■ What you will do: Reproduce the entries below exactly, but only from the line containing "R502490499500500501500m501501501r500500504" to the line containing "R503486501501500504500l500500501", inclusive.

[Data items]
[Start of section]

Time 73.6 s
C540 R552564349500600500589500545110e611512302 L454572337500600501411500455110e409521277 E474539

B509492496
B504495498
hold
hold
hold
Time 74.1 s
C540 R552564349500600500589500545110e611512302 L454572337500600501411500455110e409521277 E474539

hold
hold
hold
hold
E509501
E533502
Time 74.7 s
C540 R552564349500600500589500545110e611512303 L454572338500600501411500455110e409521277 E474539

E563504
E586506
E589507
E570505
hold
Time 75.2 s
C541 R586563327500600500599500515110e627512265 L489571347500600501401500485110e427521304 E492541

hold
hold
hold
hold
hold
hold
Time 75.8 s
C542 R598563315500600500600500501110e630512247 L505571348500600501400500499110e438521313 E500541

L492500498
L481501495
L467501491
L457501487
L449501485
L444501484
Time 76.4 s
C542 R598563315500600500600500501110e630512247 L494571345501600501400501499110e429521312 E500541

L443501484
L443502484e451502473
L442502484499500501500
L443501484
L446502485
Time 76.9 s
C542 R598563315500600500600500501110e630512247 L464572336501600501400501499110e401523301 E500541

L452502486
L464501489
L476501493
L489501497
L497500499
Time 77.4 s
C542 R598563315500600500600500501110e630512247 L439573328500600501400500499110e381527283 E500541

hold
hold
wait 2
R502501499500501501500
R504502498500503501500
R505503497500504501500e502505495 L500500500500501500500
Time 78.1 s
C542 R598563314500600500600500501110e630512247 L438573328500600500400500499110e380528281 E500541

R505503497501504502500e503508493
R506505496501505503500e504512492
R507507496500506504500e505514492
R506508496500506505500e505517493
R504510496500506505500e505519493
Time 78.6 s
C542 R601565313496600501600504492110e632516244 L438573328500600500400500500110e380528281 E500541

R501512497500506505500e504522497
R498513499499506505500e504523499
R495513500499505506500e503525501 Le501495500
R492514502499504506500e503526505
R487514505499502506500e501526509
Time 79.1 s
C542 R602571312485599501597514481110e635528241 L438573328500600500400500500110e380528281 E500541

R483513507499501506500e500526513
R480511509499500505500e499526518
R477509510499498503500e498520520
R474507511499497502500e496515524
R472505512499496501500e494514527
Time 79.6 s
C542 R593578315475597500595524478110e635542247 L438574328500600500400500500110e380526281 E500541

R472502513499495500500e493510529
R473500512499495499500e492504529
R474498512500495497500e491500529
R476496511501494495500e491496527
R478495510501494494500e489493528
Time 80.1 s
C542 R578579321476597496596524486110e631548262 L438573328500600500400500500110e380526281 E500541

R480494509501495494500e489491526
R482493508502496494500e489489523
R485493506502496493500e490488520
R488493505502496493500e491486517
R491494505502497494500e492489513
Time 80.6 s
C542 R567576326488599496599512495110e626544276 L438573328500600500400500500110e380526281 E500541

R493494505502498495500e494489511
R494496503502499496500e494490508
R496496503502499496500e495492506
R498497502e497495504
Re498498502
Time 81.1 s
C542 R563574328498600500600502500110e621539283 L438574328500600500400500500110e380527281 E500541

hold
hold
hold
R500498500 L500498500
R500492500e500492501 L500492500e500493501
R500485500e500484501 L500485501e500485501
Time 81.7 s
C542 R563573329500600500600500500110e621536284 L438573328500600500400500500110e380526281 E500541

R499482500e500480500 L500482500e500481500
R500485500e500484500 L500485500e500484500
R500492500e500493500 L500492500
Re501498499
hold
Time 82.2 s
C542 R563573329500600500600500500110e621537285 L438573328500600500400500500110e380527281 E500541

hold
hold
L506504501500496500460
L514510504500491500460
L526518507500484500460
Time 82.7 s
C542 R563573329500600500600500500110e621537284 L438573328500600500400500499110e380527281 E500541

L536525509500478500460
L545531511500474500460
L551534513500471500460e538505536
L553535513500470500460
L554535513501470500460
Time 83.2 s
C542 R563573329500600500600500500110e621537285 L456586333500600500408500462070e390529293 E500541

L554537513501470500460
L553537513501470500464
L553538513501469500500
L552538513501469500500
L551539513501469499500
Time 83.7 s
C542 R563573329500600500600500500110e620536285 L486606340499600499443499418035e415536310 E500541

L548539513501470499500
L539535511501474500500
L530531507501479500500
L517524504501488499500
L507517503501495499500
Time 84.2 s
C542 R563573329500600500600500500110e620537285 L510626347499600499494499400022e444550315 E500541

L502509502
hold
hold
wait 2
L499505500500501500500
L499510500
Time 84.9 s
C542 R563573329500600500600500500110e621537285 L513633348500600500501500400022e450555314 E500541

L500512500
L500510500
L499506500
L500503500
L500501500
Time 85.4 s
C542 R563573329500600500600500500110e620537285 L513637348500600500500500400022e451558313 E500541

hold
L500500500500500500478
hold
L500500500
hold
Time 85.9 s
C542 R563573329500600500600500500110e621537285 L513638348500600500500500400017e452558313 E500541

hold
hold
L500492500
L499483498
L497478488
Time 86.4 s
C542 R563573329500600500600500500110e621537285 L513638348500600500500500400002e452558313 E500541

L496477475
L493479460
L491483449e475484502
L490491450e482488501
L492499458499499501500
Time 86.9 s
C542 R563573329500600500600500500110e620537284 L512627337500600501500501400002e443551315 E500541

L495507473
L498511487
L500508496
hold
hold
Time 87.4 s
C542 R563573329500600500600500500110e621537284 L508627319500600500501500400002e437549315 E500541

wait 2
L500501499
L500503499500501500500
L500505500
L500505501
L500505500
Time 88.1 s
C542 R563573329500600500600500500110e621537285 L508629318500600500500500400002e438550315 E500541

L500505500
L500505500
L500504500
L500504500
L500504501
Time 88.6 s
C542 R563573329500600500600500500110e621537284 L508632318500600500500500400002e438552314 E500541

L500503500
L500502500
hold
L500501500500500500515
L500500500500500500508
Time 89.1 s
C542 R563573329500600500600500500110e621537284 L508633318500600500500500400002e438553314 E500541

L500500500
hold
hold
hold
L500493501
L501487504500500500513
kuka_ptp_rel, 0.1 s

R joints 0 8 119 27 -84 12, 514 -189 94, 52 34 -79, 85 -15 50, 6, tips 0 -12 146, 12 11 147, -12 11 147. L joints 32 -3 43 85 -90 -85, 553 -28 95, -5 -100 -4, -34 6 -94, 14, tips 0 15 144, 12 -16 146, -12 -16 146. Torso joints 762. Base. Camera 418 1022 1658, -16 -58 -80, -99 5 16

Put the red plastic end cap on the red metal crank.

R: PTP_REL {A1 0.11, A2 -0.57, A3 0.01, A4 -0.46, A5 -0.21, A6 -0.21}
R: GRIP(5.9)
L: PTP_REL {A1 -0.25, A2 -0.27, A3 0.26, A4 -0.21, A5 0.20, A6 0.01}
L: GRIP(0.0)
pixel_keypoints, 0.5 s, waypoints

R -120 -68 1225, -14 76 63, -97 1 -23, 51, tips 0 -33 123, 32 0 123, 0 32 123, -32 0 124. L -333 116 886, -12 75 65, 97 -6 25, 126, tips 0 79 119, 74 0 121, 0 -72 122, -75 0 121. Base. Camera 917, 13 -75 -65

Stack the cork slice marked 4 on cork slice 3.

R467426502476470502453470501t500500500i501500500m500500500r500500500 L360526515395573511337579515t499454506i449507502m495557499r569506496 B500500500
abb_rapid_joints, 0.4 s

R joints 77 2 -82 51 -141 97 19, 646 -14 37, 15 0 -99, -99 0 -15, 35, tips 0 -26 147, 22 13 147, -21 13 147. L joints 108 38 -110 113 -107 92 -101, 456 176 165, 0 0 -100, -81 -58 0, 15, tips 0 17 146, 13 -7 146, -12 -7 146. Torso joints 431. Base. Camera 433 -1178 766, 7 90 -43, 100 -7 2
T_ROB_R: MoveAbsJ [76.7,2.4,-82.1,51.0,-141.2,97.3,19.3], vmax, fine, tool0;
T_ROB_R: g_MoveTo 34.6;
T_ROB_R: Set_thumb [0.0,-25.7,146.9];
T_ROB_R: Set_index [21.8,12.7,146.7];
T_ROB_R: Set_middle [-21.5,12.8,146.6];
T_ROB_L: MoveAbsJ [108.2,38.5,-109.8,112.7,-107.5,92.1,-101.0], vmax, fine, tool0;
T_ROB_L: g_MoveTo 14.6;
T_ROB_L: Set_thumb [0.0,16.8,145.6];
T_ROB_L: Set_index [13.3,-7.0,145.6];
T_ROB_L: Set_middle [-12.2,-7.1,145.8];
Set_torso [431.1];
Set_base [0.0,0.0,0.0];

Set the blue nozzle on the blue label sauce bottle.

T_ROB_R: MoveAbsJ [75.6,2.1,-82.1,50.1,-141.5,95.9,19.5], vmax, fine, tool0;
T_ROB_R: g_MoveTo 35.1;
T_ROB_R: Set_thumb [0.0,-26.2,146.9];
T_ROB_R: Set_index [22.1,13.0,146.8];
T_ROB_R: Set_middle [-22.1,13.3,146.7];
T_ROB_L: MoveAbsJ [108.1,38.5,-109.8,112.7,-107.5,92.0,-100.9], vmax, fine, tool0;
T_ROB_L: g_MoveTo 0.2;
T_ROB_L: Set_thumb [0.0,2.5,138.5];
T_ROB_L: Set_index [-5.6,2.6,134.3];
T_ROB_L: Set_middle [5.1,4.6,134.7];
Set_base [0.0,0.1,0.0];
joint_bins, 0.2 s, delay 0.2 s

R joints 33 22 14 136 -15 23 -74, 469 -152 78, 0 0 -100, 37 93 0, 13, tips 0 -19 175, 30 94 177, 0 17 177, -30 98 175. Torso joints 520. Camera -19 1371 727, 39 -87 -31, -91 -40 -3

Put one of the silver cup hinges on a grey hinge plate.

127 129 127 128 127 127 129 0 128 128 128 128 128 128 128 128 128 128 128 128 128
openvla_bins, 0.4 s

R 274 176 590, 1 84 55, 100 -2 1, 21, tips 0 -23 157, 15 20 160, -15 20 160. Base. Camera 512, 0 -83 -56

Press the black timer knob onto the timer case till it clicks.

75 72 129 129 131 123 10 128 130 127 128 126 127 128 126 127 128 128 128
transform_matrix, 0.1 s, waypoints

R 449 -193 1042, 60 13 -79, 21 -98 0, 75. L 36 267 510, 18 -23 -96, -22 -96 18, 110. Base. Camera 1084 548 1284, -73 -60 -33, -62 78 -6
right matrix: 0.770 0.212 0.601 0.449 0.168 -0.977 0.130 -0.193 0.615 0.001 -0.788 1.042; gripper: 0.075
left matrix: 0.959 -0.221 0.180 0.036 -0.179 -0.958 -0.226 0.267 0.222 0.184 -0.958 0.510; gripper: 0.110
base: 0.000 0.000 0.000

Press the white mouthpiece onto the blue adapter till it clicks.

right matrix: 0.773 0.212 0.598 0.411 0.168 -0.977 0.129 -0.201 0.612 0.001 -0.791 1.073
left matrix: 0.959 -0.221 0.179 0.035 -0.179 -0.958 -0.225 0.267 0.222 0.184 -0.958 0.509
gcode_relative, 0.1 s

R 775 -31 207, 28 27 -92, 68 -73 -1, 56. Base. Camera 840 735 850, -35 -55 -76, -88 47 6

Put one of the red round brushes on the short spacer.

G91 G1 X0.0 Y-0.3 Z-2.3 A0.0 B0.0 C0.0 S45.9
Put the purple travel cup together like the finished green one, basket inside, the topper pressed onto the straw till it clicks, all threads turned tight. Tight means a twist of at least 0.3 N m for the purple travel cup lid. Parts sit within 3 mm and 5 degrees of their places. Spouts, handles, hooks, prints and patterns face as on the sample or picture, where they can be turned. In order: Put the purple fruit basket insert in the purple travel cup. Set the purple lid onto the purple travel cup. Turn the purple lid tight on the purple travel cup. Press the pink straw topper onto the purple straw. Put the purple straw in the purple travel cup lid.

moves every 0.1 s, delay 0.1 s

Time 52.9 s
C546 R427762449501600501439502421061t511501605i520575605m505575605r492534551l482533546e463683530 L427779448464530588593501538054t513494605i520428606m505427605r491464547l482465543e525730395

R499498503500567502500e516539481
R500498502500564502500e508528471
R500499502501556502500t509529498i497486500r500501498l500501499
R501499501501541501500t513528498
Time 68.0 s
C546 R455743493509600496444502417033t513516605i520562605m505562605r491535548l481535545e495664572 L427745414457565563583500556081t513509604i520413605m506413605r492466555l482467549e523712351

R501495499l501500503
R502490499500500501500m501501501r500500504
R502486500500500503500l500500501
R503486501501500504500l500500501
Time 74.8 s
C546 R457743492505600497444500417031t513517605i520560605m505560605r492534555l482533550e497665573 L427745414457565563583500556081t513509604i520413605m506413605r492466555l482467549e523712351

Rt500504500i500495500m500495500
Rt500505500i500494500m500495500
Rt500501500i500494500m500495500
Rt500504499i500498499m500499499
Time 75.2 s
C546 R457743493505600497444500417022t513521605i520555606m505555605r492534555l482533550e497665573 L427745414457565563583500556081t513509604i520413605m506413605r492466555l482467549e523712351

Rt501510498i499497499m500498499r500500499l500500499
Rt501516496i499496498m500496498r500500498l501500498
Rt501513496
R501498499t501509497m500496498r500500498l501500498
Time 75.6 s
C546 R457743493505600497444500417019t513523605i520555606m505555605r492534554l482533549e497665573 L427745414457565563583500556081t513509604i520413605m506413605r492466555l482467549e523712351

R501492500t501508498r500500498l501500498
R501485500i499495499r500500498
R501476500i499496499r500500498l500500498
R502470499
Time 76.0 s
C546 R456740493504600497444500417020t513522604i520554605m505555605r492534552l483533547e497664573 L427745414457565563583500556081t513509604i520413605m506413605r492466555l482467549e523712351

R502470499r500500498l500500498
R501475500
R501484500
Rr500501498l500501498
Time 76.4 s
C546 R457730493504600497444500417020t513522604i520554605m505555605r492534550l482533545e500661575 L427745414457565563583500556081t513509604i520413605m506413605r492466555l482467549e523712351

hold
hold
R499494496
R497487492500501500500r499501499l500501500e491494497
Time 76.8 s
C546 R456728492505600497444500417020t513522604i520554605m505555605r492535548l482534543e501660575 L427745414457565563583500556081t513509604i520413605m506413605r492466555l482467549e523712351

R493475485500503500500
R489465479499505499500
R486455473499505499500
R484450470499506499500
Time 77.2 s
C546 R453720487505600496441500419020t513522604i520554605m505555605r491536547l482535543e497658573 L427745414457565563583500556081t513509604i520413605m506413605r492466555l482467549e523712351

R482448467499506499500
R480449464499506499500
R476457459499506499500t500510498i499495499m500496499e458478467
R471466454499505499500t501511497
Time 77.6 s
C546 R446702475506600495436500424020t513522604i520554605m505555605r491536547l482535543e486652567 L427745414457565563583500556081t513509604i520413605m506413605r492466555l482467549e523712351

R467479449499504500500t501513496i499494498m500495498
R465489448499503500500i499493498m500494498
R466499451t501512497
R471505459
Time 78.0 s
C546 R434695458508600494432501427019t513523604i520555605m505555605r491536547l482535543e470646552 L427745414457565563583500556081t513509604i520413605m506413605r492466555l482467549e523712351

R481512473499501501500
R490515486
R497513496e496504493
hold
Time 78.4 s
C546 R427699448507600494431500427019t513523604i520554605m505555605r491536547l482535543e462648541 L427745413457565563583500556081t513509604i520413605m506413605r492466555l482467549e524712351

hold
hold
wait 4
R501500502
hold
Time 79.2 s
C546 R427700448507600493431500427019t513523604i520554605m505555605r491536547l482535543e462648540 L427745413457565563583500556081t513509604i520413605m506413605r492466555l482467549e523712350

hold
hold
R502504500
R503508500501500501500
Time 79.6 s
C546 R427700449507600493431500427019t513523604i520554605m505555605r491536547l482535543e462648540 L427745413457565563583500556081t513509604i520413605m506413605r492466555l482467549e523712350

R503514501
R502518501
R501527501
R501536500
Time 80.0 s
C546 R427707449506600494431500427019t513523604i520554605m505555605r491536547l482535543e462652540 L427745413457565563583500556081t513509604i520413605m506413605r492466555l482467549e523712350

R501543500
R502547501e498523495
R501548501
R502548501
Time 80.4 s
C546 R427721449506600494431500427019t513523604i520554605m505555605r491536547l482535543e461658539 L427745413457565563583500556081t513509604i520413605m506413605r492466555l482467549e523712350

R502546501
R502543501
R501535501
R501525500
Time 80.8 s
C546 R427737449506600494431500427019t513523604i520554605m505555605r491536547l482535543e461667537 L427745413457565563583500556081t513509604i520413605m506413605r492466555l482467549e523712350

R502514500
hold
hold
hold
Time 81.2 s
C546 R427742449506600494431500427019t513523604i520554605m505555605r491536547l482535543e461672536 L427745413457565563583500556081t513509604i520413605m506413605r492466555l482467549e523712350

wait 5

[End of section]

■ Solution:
R502490499500500501500m501501501r500500504
R502486500500500503500l500500501
R503486501501500504500l500500501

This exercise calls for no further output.